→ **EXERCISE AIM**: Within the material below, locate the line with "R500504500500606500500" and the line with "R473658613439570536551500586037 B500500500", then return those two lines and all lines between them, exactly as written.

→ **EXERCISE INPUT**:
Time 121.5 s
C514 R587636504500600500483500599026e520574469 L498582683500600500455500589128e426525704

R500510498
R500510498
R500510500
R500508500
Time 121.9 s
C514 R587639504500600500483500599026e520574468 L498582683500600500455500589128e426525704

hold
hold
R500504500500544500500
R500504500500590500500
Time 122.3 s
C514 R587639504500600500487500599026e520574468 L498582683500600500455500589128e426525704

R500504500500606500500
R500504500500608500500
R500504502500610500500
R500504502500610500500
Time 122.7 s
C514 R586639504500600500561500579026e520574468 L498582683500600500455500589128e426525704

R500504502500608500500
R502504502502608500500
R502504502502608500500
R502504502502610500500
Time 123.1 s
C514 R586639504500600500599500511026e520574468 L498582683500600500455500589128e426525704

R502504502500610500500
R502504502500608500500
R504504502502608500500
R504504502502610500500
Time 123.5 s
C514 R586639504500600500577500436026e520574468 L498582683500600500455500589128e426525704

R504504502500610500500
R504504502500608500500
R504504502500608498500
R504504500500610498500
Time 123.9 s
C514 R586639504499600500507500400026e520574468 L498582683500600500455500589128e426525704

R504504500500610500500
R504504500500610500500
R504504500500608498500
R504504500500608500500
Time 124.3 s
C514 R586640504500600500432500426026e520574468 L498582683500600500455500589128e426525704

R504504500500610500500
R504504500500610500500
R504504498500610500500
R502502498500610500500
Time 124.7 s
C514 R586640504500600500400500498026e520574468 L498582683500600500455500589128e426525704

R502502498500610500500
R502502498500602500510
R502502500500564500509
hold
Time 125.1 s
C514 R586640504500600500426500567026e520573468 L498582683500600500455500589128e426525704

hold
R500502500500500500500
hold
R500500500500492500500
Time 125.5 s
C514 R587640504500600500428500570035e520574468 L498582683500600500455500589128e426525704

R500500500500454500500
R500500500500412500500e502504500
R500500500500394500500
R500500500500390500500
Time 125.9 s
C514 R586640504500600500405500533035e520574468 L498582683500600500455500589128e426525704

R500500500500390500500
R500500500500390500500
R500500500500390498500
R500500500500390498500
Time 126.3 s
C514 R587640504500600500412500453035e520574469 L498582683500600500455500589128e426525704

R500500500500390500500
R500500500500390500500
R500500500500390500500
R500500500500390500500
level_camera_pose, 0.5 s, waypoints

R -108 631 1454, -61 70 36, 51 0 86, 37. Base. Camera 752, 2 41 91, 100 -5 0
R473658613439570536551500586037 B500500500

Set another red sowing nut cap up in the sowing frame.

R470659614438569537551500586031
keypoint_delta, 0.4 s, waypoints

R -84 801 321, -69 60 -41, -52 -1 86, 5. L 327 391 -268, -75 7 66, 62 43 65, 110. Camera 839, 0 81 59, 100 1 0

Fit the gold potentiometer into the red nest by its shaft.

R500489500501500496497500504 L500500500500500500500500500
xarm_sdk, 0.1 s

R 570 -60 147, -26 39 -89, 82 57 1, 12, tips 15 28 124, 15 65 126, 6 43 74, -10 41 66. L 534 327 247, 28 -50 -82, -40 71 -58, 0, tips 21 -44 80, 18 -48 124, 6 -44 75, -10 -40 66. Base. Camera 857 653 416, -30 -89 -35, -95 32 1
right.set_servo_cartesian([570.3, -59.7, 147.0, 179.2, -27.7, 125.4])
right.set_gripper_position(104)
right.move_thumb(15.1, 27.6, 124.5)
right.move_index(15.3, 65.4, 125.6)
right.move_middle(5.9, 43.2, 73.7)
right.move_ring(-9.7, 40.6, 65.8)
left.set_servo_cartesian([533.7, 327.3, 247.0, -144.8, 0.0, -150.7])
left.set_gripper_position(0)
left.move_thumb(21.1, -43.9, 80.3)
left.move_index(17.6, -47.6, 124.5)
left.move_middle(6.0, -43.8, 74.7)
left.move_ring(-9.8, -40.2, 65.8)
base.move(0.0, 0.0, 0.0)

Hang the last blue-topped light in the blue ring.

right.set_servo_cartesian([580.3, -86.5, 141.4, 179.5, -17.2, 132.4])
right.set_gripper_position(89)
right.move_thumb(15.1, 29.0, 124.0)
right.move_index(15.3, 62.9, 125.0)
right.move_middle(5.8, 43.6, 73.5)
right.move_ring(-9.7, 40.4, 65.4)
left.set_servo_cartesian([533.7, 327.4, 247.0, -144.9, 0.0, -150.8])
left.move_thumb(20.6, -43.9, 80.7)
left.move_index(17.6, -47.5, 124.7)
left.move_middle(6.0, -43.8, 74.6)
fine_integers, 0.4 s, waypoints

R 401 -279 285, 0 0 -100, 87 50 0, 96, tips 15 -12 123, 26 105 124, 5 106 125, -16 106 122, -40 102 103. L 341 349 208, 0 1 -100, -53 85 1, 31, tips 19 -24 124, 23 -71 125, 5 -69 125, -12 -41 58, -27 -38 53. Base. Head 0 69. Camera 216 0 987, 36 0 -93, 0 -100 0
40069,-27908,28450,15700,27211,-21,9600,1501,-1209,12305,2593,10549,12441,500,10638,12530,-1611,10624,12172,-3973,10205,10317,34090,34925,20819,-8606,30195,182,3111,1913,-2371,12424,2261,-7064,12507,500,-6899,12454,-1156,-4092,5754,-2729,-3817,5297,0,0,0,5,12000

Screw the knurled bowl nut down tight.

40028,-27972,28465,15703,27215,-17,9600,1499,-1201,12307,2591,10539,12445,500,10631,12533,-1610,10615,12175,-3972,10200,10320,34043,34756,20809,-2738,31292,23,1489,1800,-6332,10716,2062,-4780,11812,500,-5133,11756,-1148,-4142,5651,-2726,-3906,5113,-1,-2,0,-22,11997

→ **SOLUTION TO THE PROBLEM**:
R500504500500606500500
R500504500500608500500
R500504502500610500500
R500504502500610500500
Time 122.7 s
C514 R586639504500600500561500579026e520574468 L498582683500600500455500589128e426525704

R500504502500608500500
R502504502502608500500
R502504502502608500500
R502504502502610500500
Time 123.1 s
C514 R586639504500600500599500511026e520574468 L498582683500600500455500589128e426525704

R502504502500610500500
R502504502500608500500
R504504502502608500500
R504504502502610500500
Time 123.5 s
C514 R586639504500600500577500436026e520574468 L498582683500600500455500589128e426525704

R504504502500610500500
R504504502500608500500
R504504502500608498500
R504504500500610498500
Time 123.9 s
C514 R586639504499600500507500400026e520574468 L498582683500600500455500589128e426525704

R504504500500610500500
R504504500500610500500
R504504500500608498500
R504504500500608500500
Time 124.3 s
C514 R586640504500600500432500426026e520574468 L498582683500600500455500589128e426525704

R504504500500610500500
R504504500500610500500
R504504498500610500500
R502502498500610500500
Time 124.7 s
C514 R586640504500600500400500498026e520574468 L498582683500600500455500589128e426525704

R502502498500610500500
R502502498500602500510
R502502500500564500509
hold
Time 125.1 s
C514 R586640504500600500426500567026e520573468 L498582683500600500455500589128e426525704

hold
R500502500500500500500
hold
R500500500500492500500
Time 125.5 s
C514 R587640504500600500428500570035e520574468 L498582683500600500455500589128e426525704

R500500500500454500500
R500500500500412500500e502504500
R500500500500394500500
R500500500500390500500
Time 125.9 s
C514 R586640504500600500405500533035e520574468 L498582683500600500455500589128e426525704

R500500500500390500500
R500500500500390500500
R500500500500390498500
R500500500500390498500
Time 126.3 s
C514 R587640504500600500412500453035e520574469 L498582683500600500455500589128e426525704

R500500500500390500500
R500500500500390500500
R500500500500390500500
R500500500500390500500
level_camera_pose, 0.5 s, waypoints

R -108 631 1454, -61 70 36, 51 0 86, 37. Base. Camera 752, 2 41 91, 100 -5 0
R473658613439570536551500586037 B500500500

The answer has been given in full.